Emma Sexton, director of She Says and founder of Make Your Words Work
If you want to delay having children because you have not met the right partner yet then someone offering to pay for your eggs to be frozen is a brilliant bonus. But the fact that a business is offering it implies to me that they are less concerned about your personal relationships and more concerned about you being able to make an ‘easier’ choice over your career or becoming a parent.
And this is a question I constantly see women who want children having to weigh up. Over and over again I hear the question ‘when is the right time for me to have a child?’ because they know full well that they will be pushed aside when they return to work and might never get their careers back on track. If this was offered to me I would be asking that ‘generous’ business if they would consider using that money for trialling new ways of working instead.
Redesigning their business so that all of their employees (women AND men) do not have to sacrifice their lives, wellbeing and parenthood for their careers. It is about time we did a total rethink on how we operate in the world of work because it doesn’t ‘work’ and currently women are suffering the most. On an email thread today someone posted “there's never a good time in your career to have a kid and a lengthy career break.” Well, maybe there should be, and that time should be anytime.
I remember considering this in my late 20s after a friend of mine was being mentored by an older woman who suggested that my friend should seriously do this. I considered it, as at the time I was convinced I didn’t want children but everyone told me I would change my mind. I thought about it as an insurance policy in case I was ever overcome with broodiness one morning but had left it too late. But the procedure is pretty awful – it is not as easy as it sounds.
It is a very good PR and marketing campaign - probably with the aim of attracting more women to these businesses. If a tech/digital business needs the PR so badly then go for it. But if they want great women working for them, and to stay working for them, then they should put their efforts into redesigning their businesses instead.
Jen Smith, head of planning at Maxus
My first reaction to this news was horror. Considering all the problems women experience in the tech industry (trolling, sexism, massive imbalance in policy and pay, for starters) this feels like an expensive cherry on top of a poorly baked cake. My second reaction was sadness for my daughters and their future careers.

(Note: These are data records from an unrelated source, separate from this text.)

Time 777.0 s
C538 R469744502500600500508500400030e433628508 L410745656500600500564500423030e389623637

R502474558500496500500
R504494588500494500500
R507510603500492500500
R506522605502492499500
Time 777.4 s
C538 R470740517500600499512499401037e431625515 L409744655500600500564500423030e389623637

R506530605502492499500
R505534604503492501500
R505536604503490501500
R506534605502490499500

I do think the intention is good; by all accounts both these companies have great 'family' policies in place. Tech is a hugely male dominated industry, so any initiative that supports women is a positive. Comments on the fantastic Ada’s List even refer to the idea as 'incredibly progressive'.
However, I’m still not convinced. Firstly, making a family (generally) involves more than one decision maker. Is the same offer being extended to the partners of male colleagues within these firms? Then, egg freezing is extreme science - it has only just moved out of 'experimental' medicine status and is a painful procedure with uncertain results.

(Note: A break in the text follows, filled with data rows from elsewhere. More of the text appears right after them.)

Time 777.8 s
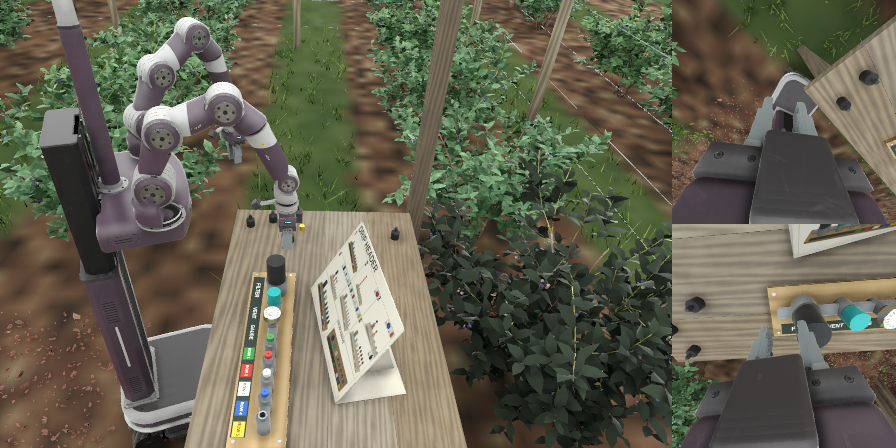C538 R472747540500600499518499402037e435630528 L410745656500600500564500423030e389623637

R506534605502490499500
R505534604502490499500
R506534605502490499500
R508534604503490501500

Thirdly, for best results you need to remove eggs fairly early on - in fact, every year counts. When I was 27, starting a family wasn’t even on my radar. Might this inadvertently imply that there is a 'mythical' right time to have a baby and that the right time, the subtext goes, isn’t now?
I want to give these companies the benefit of the doubt – I really do. Unfortunately, until this is part of a standardised company culture with an equal approach to female and male employees, then it remains merely a sticking plaster over a worrying symptom.